S’ensuivent de longues discussions et de nombreux échanges qui permettent de faire émerger un synopsis réunissant les différentes pistes de réflexion. Vient ensuite le choix des comédiens. «Au début, lorsque nous travaillions avec des personnes de notre génération, l’improvisation se faisait naturellement. Avec le temps, cela est devenu moins évident», a-t-elle observé.

Pour décrire ce processus, elle a comparé l’écriture à une pâte feuilletée : un travail artisanal qui se construit par couches successives, que l’on ajoute, ajuste, ou recommence jusqu’à trouver la forme juste. Elle a également insisté sur le caractère vivant du texte théâtral. «Un texte n’est jamais figé. Il continue d’évoluer après la première représentation», a-t-elle rappelé, soulignant que chaque comédien apporte sur scène de sa personne au texte.        

Évoquant le métier de comédien, Jalila Baccar a souligné qu’incarner un personnage exige avant tout une profonde conscience de soi et du monde qui nous entoure. Parmi les rôles auxquels elle demeure particulièrement attachée, elle a cité celui de Baya dans «Ghassalet Ennouader».

Jouer sur scène nécessite également, selon elle, un véritable travail de recherche, qui ne se limite pas au cadre académique. Cela suppose le développement d’une conscience multiple, artistique, corporelle, politique, sociale, etc. Une conscience vivante, en perpétuelle évolution. Une démarche qui se nourrit, comme elle le précise, de la rencontre avec l’autre, mais aussi de la confrontation des idées, des expériences et des regards.
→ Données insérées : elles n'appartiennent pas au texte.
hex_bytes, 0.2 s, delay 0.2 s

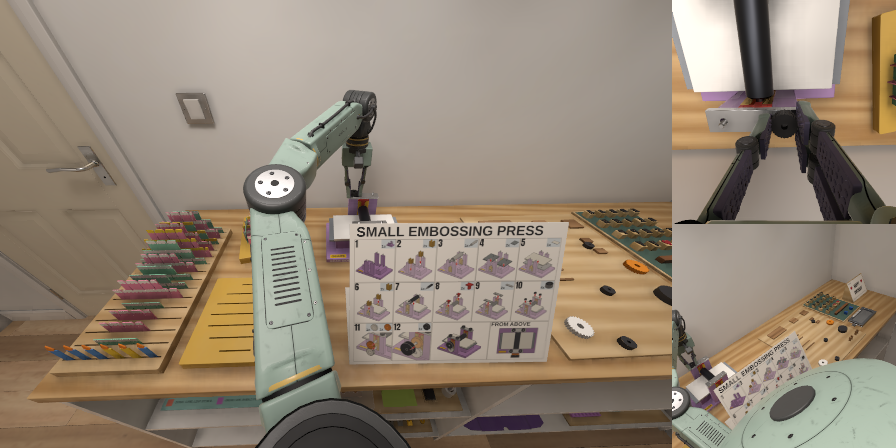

Jalila Baccar a encouragé les étudiants et jeunes comédiens présents dans la salle à se former sans relâche, à travers les lectures, les spectacles et le visionnage d’œuvres diverses. Elle les a également invités à prendre pleinement conscience de la force du théâtre et de sa capacité à influencer les représentations collectives et à interroger la doxa dominante.

«Dommage que nous ne vous ayons pas laissé un monde meilleur », a-t-elle confié avec émotion et d’ajouter:  «Je rêve d’un pays plus uni, plus fort et plus propre. Après «Violences», «Peur» et «Rêve(s)», si je devais écrire une autre pièce, elle s’intitulerait «Espoir»».